Like Pete and Don, Betty also seems to have come to an epiphany, as indicated in the letter she writes to Sally. While she doesn’t acknowledge what an awful mother she’s been, she does seem to realize that it’s okay for her daughter to have different values than her, telling her, “now I know that’s good. I know your life will be an adventure.” It’s as close as Betty has ever come to praising Sally’s life choices and independent spirit, and it moves Sally to tears. If the last we see of Betty is that shot of her climbing the stairs at college, it'll be a nice note for her to go out on.

Other thoughts:

- No Peggy, Joan, or Roger this week. This might be the first time three principal characters have been entirely absent from an episode.

- I was relieved to see that Don hadn't gone full-on Dick Whitman. His phone conversation with Sally implies that he regularly makes phone calls to her and his boys, and thus he hasn’t outright abandoned his former life. Later, the episode also hints that he’s formally severed ties with McCann, rather than just disappearing. Also note that he uses the past tense to describe his profession when he tells Andy he was in advertising. Perhaps he’s done not just with McCann, but with advertising altogether.

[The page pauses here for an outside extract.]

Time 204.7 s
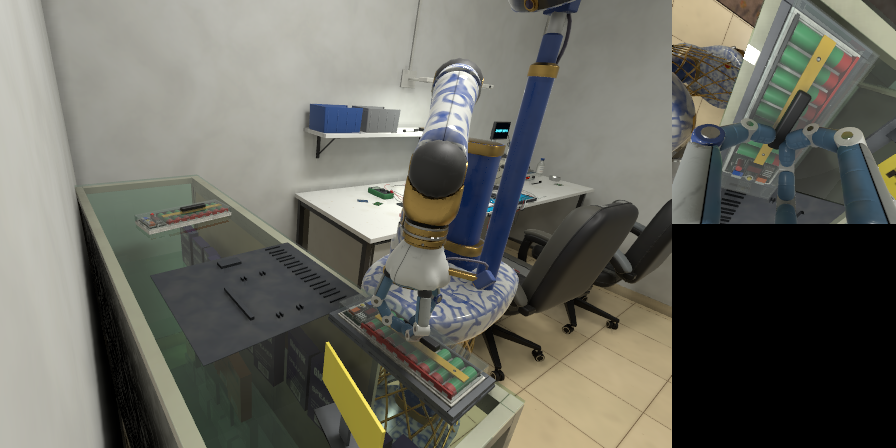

- It’s somewhat ironic that Don tells Sally she has “no idea about money” when we learn that he left millions of dollars on the table when he left McCann, and where we see him give away his expensive Cadillac to Andy.

- Duck reveals himself to be rather savvy in his job as a headhunter, tricking Pete into meeting with Learjet not only by lying about the nature of the meeting, but also by implying that he’s once again at the end of his rope. He uses his alcoholism to his advantage by letting Pete think the worst of him.

- The college kids who bring Betty to the hospital check her in as Mrs. Robinson. Clever.

- Some nice direction in the scene where Betty sees the specialist. Three shots: one of the X-ray, and two of Betty, one of which features Henry and the doctor out of focus in the background.

- Not quite sure what to make of that moment where Don contemplates the attractive woman in the bathing suit by pool at his hotel. Perhaps he reminds her of the life he’s left behind in New York. Or perhaps it’s just a moment for him to luxuriate in his own fantasies before they are dispelled when her husband and children dash into the frame, another reminder of the path not taken.

- I laughed at Duck looking back and forth in Pete’s hotel hallway, unsure of which direction he came from. A fitting final moment for a character who only barely keeps it together.

- In telling his brother that his wife knows about his brother’s affairs but only pretends not to, Pete recalls Trudy’s earlier revelation that she had always known about Pete’s affairs as well, but put up with them.

- Well, this is it, folks. Only one more episode left, and then my favorite drama of this new golden age is over. It's been a great ride, and I look forward to seeing how it will end.